Schmerz ist eine grundlegend unangenehme Empfindung, die dem Körper zugeschrieben wird und dem Leiden entspricht, das durch die psychische Wahrnehmung einer realen, drohenden oder phantasierten Verletzung hervorgerufen wird.

Engel (1969)

Schmerz ist nur ein Symptom, dessen Entstehung und Lokalisation immer exakt abgeklärt werden wollen, da seine Ursachen sehr vielfältig sein können.

Bonica (1979)

Vielleicht ist die Hoffnung die letzte Weisheit der Narben.

Siegfried Lenz (*1926), deutscher Schriftsteller

16.1 Schmerz betrifft den ganzen Menschen 

Das ist leicht zu erkennen, wenn wir uns eine schmerz-volle Verletzung zuziehen.

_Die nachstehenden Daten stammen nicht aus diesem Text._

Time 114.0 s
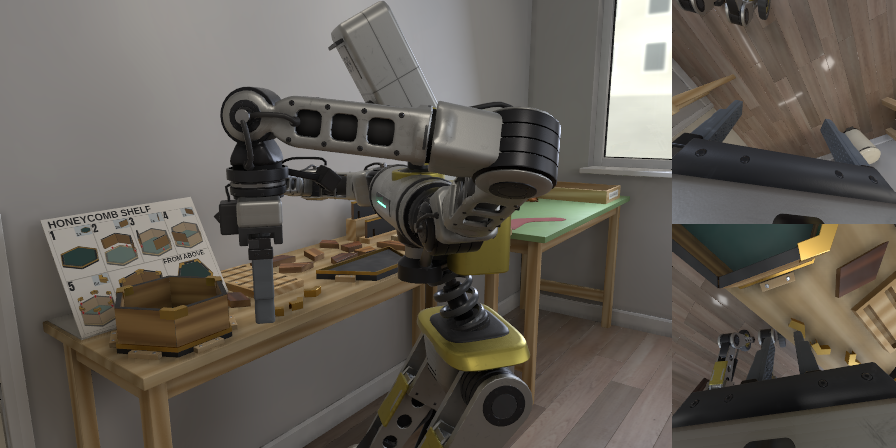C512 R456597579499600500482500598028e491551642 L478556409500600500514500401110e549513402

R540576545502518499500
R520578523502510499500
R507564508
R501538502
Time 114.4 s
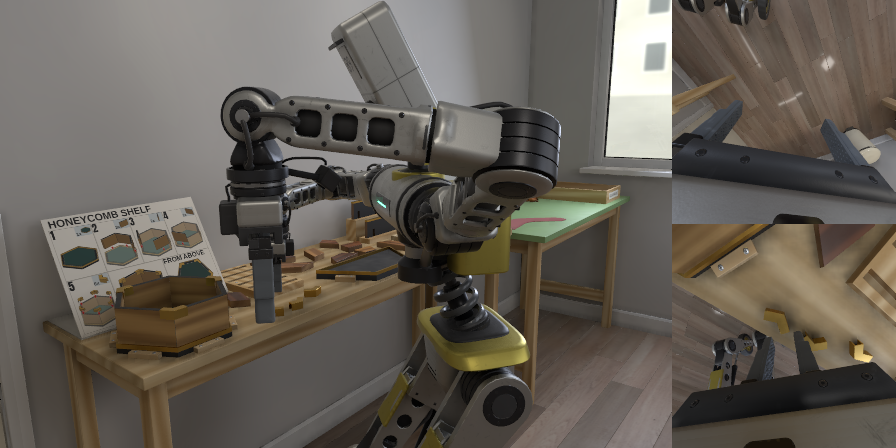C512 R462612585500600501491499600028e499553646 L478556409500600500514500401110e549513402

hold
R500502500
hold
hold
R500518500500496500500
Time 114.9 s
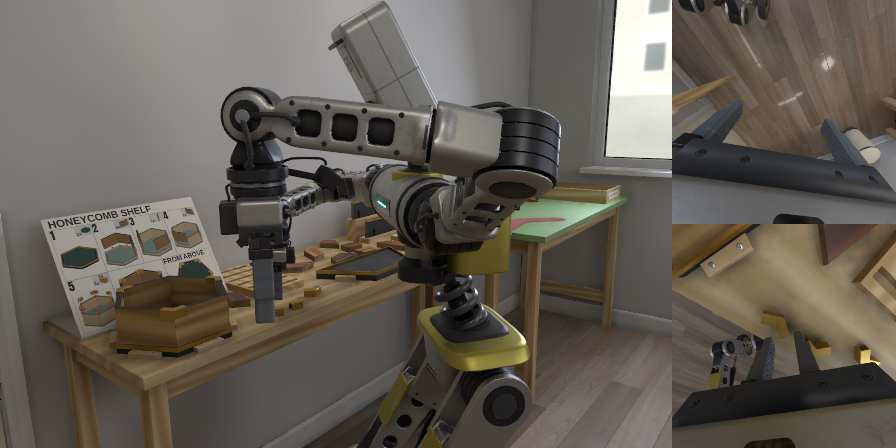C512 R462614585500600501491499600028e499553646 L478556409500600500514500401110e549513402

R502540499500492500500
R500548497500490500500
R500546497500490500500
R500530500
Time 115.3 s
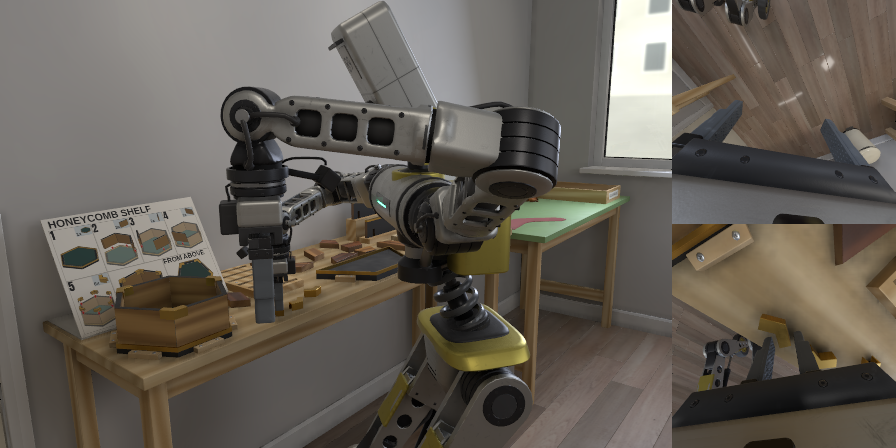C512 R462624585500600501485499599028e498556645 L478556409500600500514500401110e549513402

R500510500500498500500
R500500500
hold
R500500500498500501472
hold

Nicht nur die körperliche Unverletztheit, sondern auch die seelische Verfassung verändern sich: Ärger, Wut, Hilflosigkeit, Ausgeliefertsein sind nur einige Gefühle, die sofort auftauchen. Wir alle wissen aus eigener Erfahrung, dass Schmerzen unsere Denkvorgänge erheblich beeinträchtigen. Wer starke Schmerzen hat, kann nicht frei denken und handeln. Deshalb ist es unbedingt wichtig, einen Kranken von seinen Schmerzen sofort und anhaltend zu befreien. Nur so ist er in der Lage, aktiv an seiner Genesung mitzuarbeiten oder, wenn eine Heilung nicht mehr möglich ist, seine geistig-seelische Entwicklung zum Tode hin bewusst zu erleben.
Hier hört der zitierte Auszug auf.